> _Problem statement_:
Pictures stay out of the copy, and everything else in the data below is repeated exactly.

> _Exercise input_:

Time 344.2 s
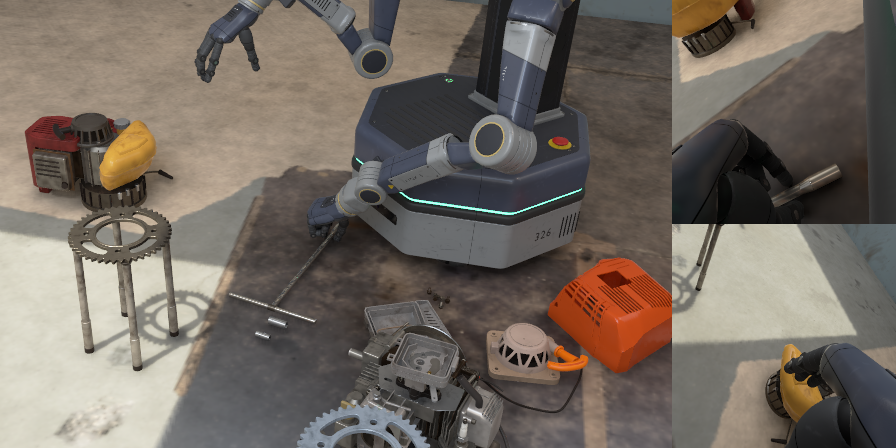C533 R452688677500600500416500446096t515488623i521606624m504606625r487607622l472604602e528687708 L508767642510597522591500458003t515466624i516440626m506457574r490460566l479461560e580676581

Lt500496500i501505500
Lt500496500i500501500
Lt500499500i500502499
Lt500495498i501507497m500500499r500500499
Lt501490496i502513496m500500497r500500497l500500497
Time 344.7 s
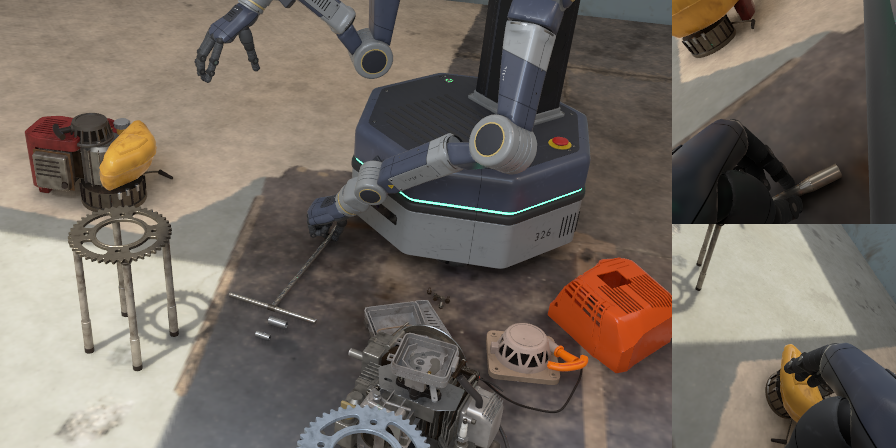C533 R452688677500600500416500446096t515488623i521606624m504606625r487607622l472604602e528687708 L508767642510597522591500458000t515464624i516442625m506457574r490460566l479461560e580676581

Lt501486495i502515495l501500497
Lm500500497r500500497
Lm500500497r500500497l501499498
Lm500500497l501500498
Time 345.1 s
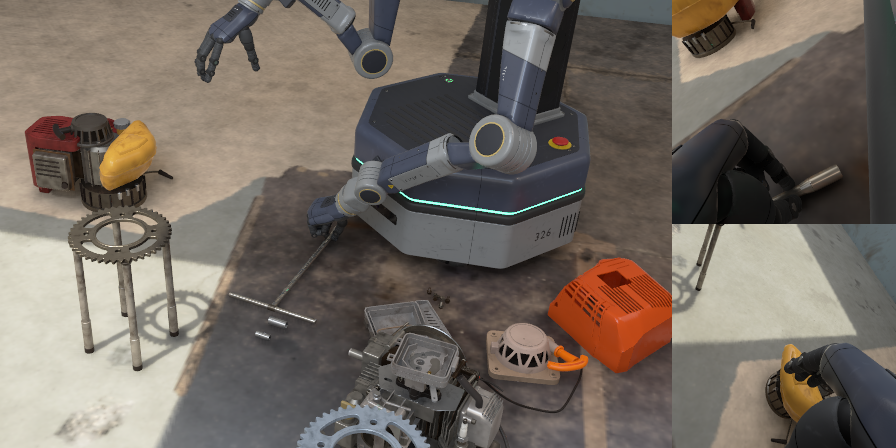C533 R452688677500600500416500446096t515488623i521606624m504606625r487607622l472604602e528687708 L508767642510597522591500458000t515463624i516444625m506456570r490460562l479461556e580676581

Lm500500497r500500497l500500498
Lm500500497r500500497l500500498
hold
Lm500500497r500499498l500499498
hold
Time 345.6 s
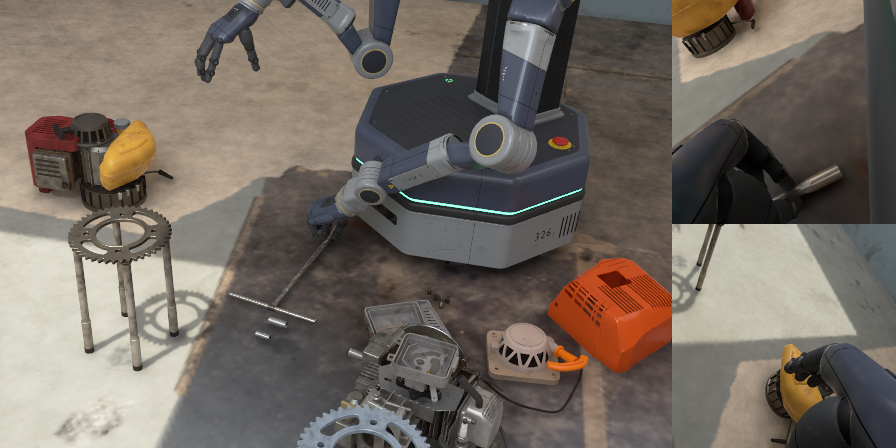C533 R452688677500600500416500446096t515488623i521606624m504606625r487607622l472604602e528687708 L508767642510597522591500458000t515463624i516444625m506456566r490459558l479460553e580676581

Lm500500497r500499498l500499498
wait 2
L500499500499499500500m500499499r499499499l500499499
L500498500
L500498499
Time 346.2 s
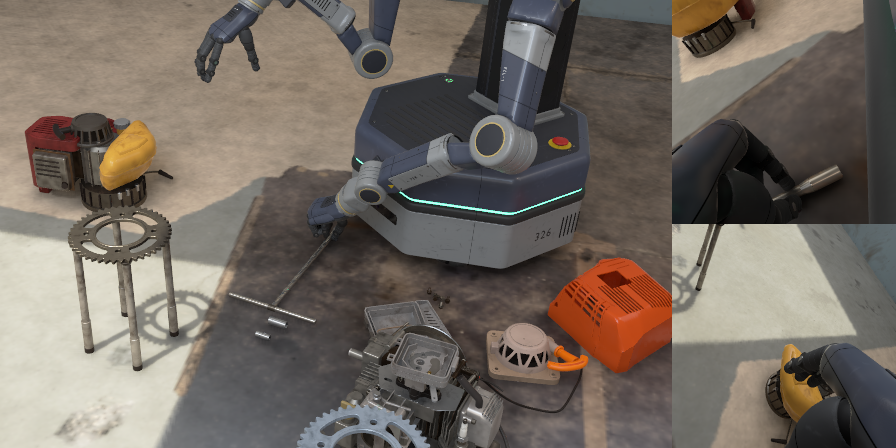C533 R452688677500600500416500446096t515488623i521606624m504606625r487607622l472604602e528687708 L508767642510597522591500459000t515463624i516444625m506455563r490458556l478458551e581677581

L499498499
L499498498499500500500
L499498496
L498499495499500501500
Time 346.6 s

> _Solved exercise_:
Time 344.2 s
C533 R452688677500600500416500446096t515488623i521606624m504606625r487607622l472604602e528687708 L508767642510597522591500458003t515466624i516440626m506457574r490460566l479461560e580676581

Lt500496500i501505500
Lt500496500i500501500
Lt500499500i500502499
Lt500495498i501507497m500500499r500500499
Lt501490496i502513496m500500497r500500497l500500497
Time 344.7 s
C533 R452688677500600500416500446096t515488623i521606624m504606625r487607622l472604602e528687708 L508767642510597522591500458000t515464624i516442625m506457574r490460566l479461560e580676581

Lt501486495i502515495l501500497
Lm500500497r500500497
Lm500500497r500500497l501499498
Lm500500497l501500498
Time 345.1 s
C533 R452688677500600500416500446096t515488623i521606624m504606625r487607622l472604602e528687708 L508767642510597522591500458000t515463624i516444625m506456570r490460562l479461556e580676581

Lm500500497r500500497l500500498
Lm500500497r500500497l500500498
hold
Lm500500497r500499498l500499498
hold
Time 345.6 s
C533 R452688677500600500416500446096t515488623i521606624m504606625r487607622l472604602e528687708 L508767642510597522591500458000t515463624i516444625m506456566r490459558l479460553e580676581

Lm500500497r500499498l500499498
wait 2
L500499500499499500500m500499499r499499499l500499499
L500498500
L500498499
Time 346.2 s
C533 R452688677500600500416500446096t515488623i521606624m504606625r487607622l472604602e528687708 L508767642510597522591500459000t515463624i516444625m506455563r490458556l478458551e581677581

L499498499
L499498498499500500500
L499498496
L498499495499500501500
Time 346.6 s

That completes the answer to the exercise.